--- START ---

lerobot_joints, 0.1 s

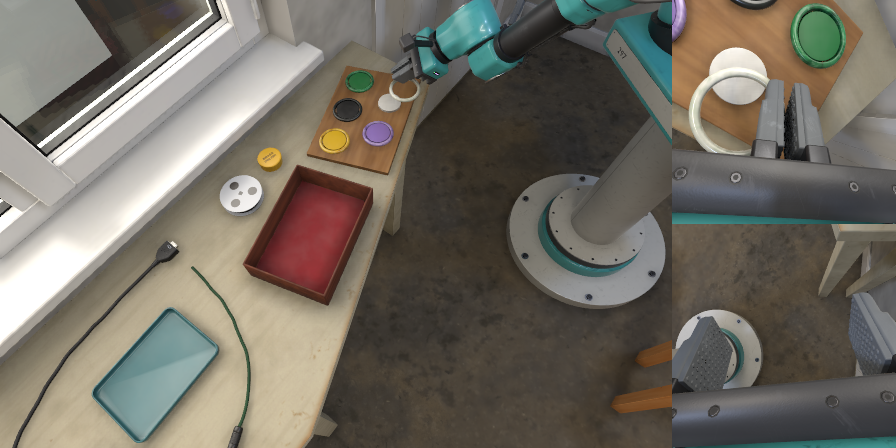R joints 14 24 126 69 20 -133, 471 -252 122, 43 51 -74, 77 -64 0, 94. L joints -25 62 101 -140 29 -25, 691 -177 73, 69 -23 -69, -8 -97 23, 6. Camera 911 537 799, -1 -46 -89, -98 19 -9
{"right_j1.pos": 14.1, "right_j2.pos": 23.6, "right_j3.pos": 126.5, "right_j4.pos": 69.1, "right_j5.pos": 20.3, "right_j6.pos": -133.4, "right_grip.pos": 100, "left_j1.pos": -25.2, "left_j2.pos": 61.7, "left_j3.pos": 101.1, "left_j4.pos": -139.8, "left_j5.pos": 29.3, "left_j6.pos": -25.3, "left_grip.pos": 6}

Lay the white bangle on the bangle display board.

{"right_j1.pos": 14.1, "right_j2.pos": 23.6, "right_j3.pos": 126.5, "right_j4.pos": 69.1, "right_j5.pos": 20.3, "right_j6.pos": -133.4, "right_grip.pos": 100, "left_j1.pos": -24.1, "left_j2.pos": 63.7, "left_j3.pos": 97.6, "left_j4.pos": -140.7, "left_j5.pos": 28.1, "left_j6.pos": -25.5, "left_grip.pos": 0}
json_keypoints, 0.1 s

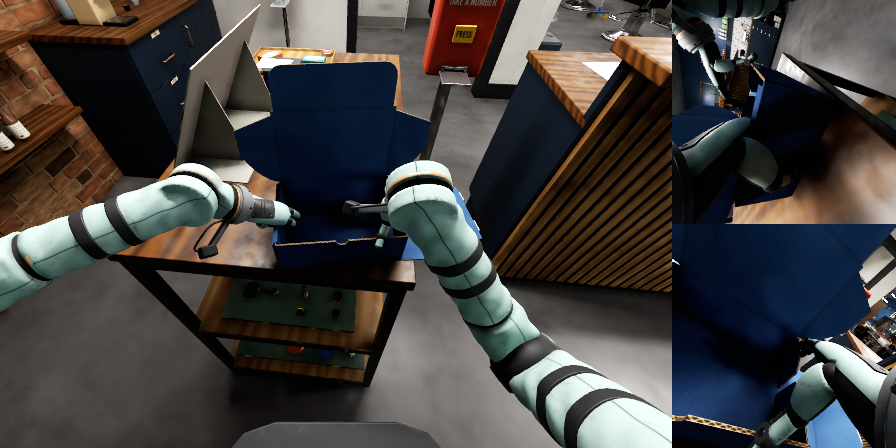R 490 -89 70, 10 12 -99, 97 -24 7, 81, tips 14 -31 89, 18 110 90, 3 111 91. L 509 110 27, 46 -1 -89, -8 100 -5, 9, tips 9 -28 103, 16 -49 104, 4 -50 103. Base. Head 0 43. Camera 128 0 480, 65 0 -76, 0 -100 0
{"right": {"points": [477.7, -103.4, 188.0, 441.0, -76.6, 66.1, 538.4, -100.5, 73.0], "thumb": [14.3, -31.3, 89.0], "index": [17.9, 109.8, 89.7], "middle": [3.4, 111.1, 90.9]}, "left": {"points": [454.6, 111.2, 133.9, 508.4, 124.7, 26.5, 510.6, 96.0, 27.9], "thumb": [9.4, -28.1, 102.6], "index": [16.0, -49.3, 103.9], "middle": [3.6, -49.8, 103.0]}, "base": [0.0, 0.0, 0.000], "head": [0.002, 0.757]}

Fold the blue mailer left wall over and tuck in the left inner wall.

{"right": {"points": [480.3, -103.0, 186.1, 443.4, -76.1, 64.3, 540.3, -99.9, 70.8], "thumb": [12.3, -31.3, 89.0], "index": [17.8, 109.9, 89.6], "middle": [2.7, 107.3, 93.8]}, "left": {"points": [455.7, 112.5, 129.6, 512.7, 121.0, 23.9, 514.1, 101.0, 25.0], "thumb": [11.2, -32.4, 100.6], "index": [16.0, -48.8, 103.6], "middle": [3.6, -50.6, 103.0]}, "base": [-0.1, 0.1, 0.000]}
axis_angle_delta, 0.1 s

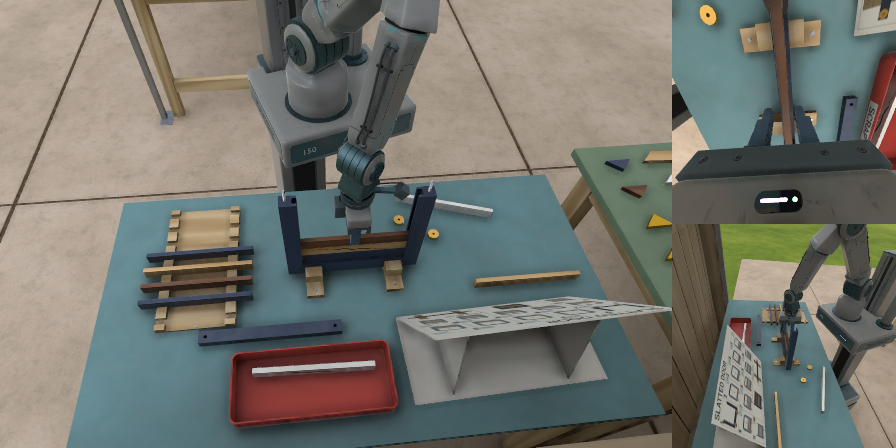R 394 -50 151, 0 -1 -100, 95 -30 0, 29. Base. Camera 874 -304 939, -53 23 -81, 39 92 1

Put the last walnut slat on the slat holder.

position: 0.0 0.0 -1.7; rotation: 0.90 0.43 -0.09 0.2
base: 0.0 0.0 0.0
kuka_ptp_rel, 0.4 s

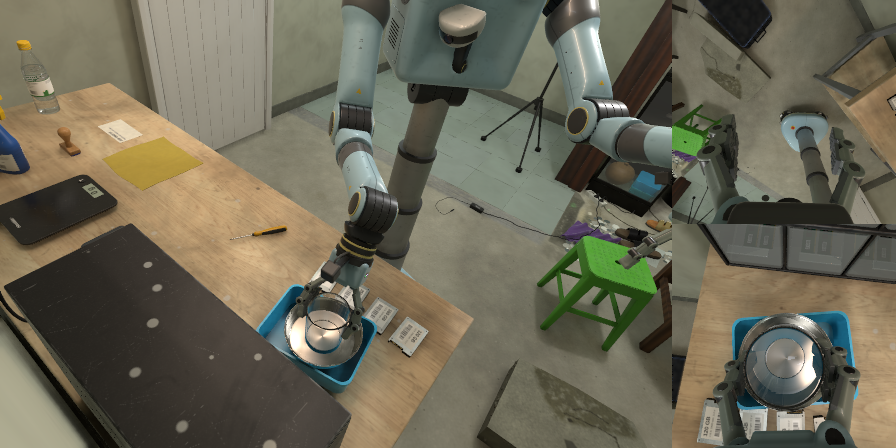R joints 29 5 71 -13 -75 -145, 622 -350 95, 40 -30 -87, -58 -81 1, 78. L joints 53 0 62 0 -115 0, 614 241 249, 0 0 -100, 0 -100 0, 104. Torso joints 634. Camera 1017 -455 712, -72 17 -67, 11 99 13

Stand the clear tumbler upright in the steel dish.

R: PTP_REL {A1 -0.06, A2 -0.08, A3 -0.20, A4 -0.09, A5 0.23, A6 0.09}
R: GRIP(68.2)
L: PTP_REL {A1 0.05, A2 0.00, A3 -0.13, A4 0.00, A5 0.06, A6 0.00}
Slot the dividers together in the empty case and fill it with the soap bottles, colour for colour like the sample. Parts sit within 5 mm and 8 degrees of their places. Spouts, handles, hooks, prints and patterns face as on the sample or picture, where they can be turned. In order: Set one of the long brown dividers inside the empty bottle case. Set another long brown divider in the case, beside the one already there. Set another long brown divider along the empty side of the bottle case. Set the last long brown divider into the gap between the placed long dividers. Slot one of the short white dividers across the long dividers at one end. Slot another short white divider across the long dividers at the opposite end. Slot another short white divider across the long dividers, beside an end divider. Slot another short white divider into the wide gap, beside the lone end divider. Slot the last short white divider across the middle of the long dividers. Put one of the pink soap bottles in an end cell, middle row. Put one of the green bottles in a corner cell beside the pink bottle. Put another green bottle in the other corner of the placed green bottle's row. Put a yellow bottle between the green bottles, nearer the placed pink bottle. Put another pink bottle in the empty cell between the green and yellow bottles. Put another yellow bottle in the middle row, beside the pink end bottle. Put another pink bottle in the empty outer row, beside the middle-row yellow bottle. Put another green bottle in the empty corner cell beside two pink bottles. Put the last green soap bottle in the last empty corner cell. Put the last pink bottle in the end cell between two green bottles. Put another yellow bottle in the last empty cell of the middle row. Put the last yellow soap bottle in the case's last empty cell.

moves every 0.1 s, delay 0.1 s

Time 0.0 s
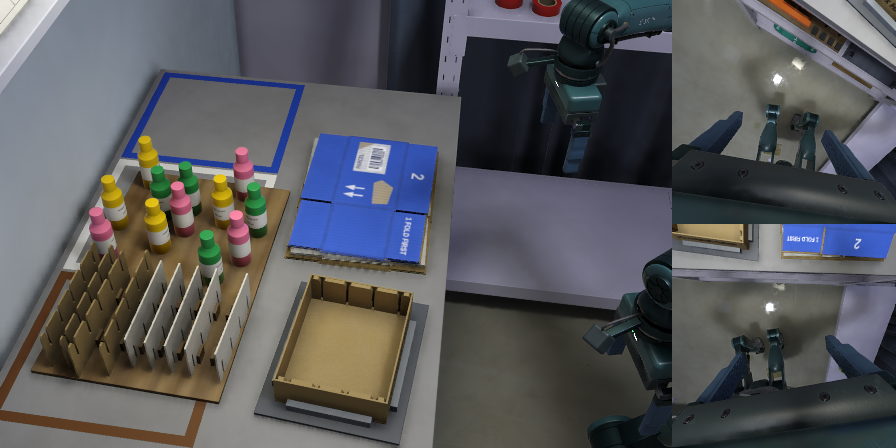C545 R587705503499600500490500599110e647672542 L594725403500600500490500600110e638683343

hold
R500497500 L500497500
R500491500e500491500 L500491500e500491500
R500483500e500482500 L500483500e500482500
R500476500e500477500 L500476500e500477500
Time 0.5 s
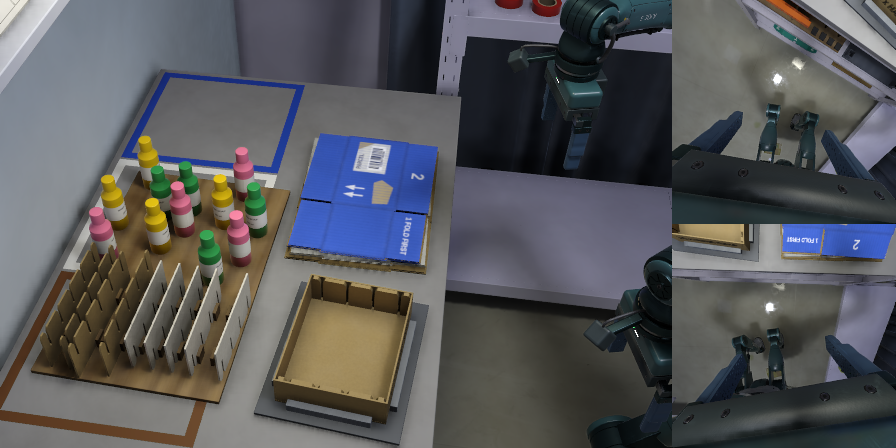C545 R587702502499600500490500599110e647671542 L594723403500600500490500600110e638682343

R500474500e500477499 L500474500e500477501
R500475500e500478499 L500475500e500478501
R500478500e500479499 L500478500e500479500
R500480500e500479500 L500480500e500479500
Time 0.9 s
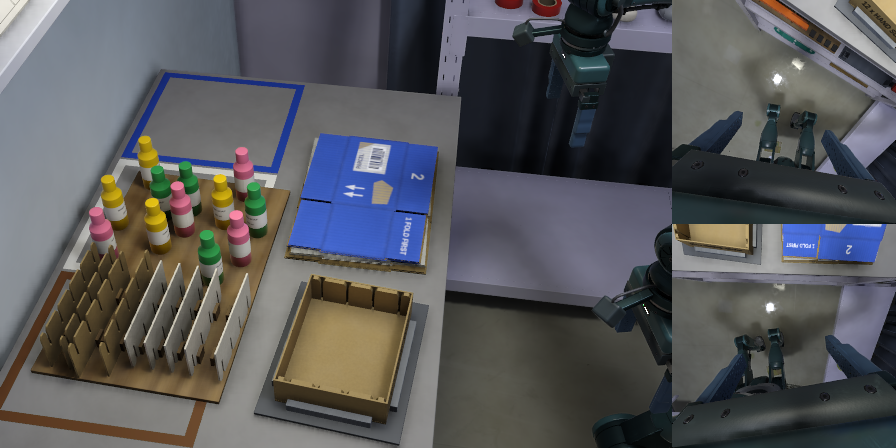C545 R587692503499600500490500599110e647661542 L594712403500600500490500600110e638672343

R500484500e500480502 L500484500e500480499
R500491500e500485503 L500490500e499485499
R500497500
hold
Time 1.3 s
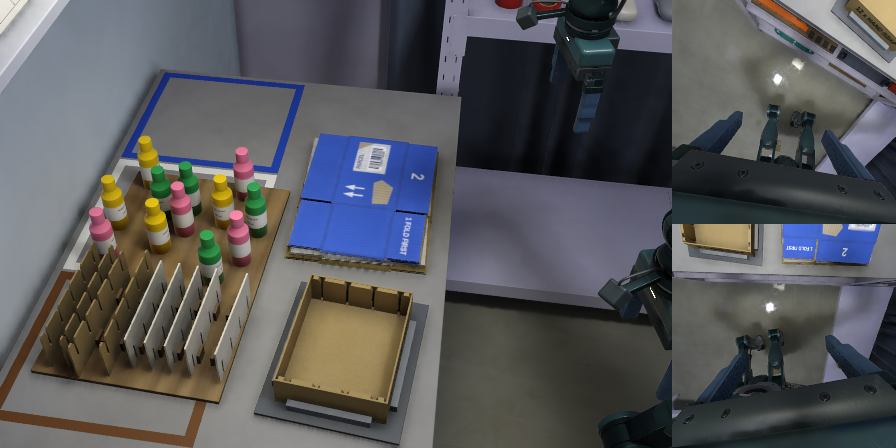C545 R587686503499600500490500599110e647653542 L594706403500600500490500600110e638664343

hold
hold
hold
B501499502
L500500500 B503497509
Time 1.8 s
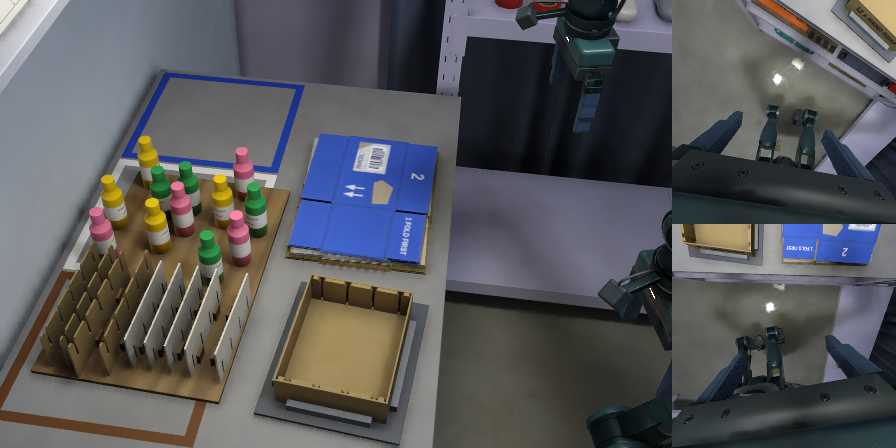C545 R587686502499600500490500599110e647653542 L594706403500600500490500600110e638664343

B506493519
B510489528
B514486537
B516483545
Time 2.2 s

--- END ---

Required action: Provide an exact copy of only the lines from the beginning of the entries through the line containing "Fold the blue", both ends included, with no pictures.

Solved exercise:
lerobot_joints, 0.1 s

R joints 14 24 126 69 20 -133, 471 -252 122, 43 51 -74, 77 -64 0, 94. L joints -25 62 101 -140 29 -25, 691 -177 73, 69 -23 -69, -8 -97 23, 6. Camera 911 537 799, -1 -46 -89, -98 19 -9
{"right_j1.pos": 14.1, "right_j2.pos": 23.6, "right_j3.pos": 126.5, "right_j4.pos": 69.1, "right_j5.pos": 20.3, "right_j6.pos": -133.4, "right_grip.pos": 100, "left_j1.pos": -25.2, "left_j2.pos": 61.7, "left_j3.pos": 101.1, "left_j4.pos": -139.8, "left_j5.pos": 29.3, "left_j6.pos": -25.3, "left_grip.pos": 6}

Lay the white bangle on the bangle display board.

{"right_j1.pos": 14.1, "right_j2.pos": 23.6, "right_j3.pos": 126.5, "right_j4.pos": 69.1, "right_j5.pos": 20.3, "right_j6.pos": -133.4, "right_grip.pos": 100, "left_j1.pos": -24.1, "left_j2.pos": 63.7, "left_j3.pos": 97.6, "left_j4.pos": -140.7, "left_j5.pos": 28.1, "left_j6.pos": -25.5, "left_grip.pos": 0}
json_keypoints, 0.1 s

R 490 -89 70, 10 12 -99, 97 -24 7, 81, tips 14 -31 89, 18 110 90, 3 111 91. L 509 110 27, 46 -1 -89, -8 100 -5, 9, tips 9 -28 103, 16 -49 104, 4 -50 103. Base. Head 0 43. Camera 128 0 480, 65 0 -76, 0 -100 0
{"right": {"points": [477.7, -103.4, 188.0, 441.0, -76.6, 66.1, 538.4, -100.5, 73.0], "thumb": [14.3, -31.3, 89.0], "index": [17.9, 109.8, 89.7], "middle": [3.4, 111.1, 90.9]}, "left": {"points": [454.6, 111.2, 133.9, 508.4, 124.7, 26.5, 510.6, 96.0, 27.9], "thumb": [9.4, -28.1, 102.6], "index": [16.0, -49.3, 103.9], "middle": [3.6, -49.8, 103.0]}, "base": [0.0, 0.0, 0.000], "head": [0.002, 0.757]}

Fold the blue mailer left wall over and tuck in the left inner wall.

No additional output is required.